I would like to hear demand from needing a PF CLI, this is going to be
much more powerful than pfctl. It will be using OO Command Pattern with
direct access pf's ioctl API to implement the idea. If anyone of you see
the usefulness of this idea, please drop me a line. This is going to be
an open source with BSD license for PF.

Thanks
Sam

On 22/02/2005 6:46 AM, sam wrote:

> I would like to hear demand from needing a PF CLI, this is going to be
> much more powerful than pfctl. It will be using OO Command Pattern with
> direct access pf's ioctl API to implement the idea. If anyone of you see
> the usefulness of this idea, please drop me a line. This is going to be
> an open source with BSD license for PF.
>

Interesting. I have no idea what I would do with such a thing, myself.
I see PF as sort of a "fire and forget" thing. Only the occasional
tweak is ever required on my node. Obviously, pfctl fills this need
quite well.

What problem would this solve for you or others? I'm curious.

On Tue, 22 Feb 2005 12:08:01 -0500 in <RFJSd.91884$vO1.574283@nnrp1.uunet.ca> clvrmnky <clvrmnky-uunet@coldmail.com.invalid> wrote:
>
> Interesting. I have no idea what I would do with such a thing, myself.
> I see PF as sort of a "fire and forget" thing. Only the occasional
> tweak is ever required on my node. Obviously, pfctl fills this need
> quite well.
>
> What problem would this solve for you or others? I'm curious.

Sniffer/IDS driven pf rulesets.

What I don't understand is why a command line tool as opposed to
using the PF APIs directly, or providing such access in perl, python,
or lisp bindings.
The latter would seem to be more useful, especially if a DBD/DBI
style approach was taken to embrace other firewall solutions.
--
Chris Dukes
Suspicion breeds confidance -- Brazil

pakrat@localhost.private.neotoma.org wrote:
> [..]
> What I don't understand is why a command line tool as opposed to
> using the PF APIs directly, or providing such access in perl, python,
> or lisp bindings.

After the PyOpenBSD was posted on undeadly.org I thought the same,
specially after a person remarked in a comment that it'd be more useful if
it were written in Perl since Perl is in the base system while Python is
not. I read a little bit about Perl modules but had to give up to write an
pf Perl module since I don't really have any experience in Perl.

Regards,
j.

pakrat@localhost.private.neotoma.org wrote:

> On Tue, 22 Feb 2005 12:08:01 -0500 in <RFJSd.91884$vO1.574283@nnrp1.uunet.ca> clvrmnky <clvrmnky-uunet@coldmail.com.invalid> wrote:
>
>>Interesting.
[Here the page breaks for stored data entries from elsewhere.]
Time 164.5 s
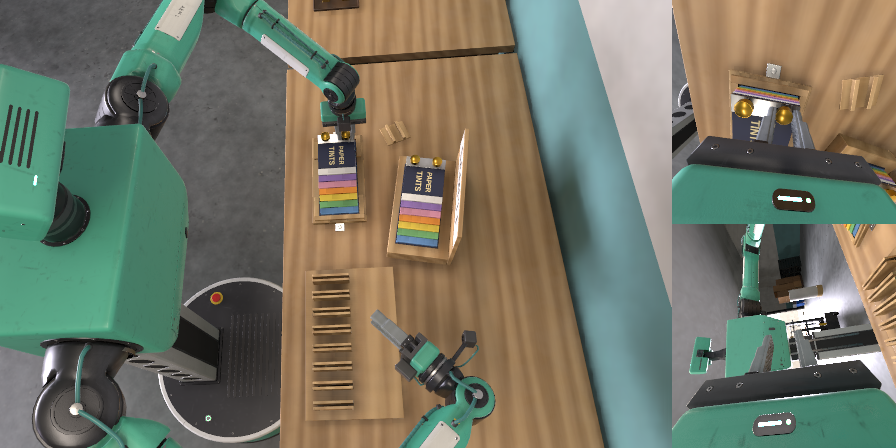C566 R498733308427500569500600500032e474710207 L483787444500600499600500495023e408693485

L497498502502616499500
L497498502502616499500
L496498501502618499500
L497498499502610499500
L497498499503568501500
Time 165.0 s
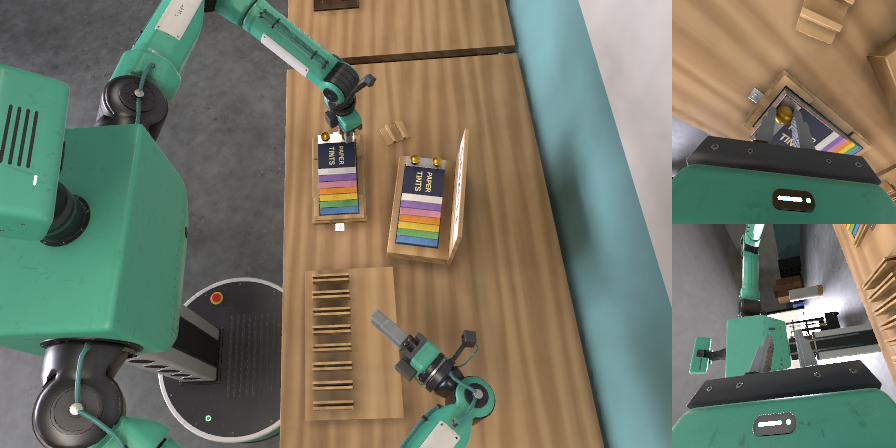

I have no idea what I would do with such a thing, myself.
>> I see PF as sort of a "fire and forget" thing. Only the occasional
>>tweak is ever required on my node. Obviously, pfctl fills this need
>>quite well.
>>
>>What problem would this solve for you or others? I'm curious.
>
The very basic feature of this pf cli is that it can take care of most
of the filtering rule syntax, eg. put nat/rdr before all filtering
rules, add flags S/SA keep state for all tcp, default to block all first
before all "pass" rules, default to block finger printing scan, build
classification of rules and each classification/table is written to a
seperate rule file, etc...
Another feature is to build an easy interface for configuring CARP,
pfsyn as well.


Sam
>
> Sniffer/IDS driven pf rulesets.
>
> What I don't understand is why a command line tool as opposed to
> using the PF APIs directly, or providing such access in perl, python,
> or lisp bindings.
> The latter would seem to be more useful, especially if a DBD/DBI
> style approach was taken to embrace other firewall solutions.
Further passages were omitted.